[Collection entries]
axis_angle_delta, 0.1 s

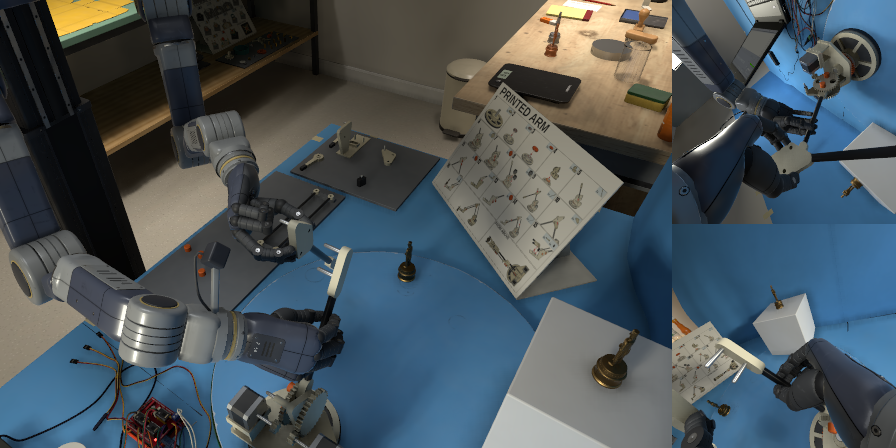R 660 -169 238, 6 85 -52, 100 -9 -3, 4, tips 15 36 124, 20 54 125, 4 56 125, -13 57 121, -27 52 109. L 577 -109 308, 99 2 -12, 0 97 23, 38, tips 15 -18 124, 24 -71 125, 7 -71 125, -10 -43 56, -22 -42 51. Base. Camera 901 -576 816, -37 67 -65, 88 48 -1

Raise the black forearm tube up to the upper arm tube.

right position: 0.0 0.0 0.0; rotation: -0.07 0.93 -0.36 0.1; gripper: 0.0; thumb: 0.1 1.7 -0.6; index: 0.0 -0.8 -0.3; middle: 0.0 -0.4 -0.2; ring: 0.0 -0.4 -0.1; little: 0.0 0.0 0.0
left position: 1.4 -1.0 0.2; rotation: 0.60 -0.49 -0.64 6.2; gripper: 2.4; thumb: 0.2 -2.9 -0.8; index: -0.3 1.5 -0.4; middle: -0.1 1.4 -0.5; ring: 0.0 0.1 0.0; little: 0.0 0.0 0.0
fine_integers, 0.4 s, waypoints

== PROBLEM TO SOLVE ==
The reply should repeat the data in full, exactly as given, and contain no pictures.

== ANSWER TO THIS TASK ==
axis_angle_delta, 0.1 s

R 660 -169 238, 6 85 -52, 100 -9 -3, 4, tips 15 36 124, 20 54 125, 4 56 125, -13 57 121, -27 52 109. L 577 -109 308, 99 2 -12, 0 97 23, 38, tips 15 -18 124, 24 -71 125, 7 -71 125, -10 -43 56, -22 -42 51. Base. Camera 901 -576 816, -37 67 -65, 88 48 -1

Raise the black forearm tube up to the upper arm tube.

right position: 0.0 0.0 0.0; rotation: -0.07 0.93 -0.36 0.1; gripper: 0.0; thumb: 0.1 1.7 -0.6; index: 0.0 -0.8 -0.3; middle: 0.0 -0.4 -0.2; ring: 0.0 -0.4 -0.1; little: 0.0 0.0 0.0
left position: 1.4 -1.0 0.2; rotation: 0.60 -0.49 -0.64 6.2; gripper: 2.4; thumb: 0.2 -2.9 -0.8; index: -0.3 1.5 -0.4; middle: -0.1 1.4 -0.5; ring: 0.0 0.1 0.0; little: 0.0 0.0 0.0
fine_integers, 0.4 s, waypoints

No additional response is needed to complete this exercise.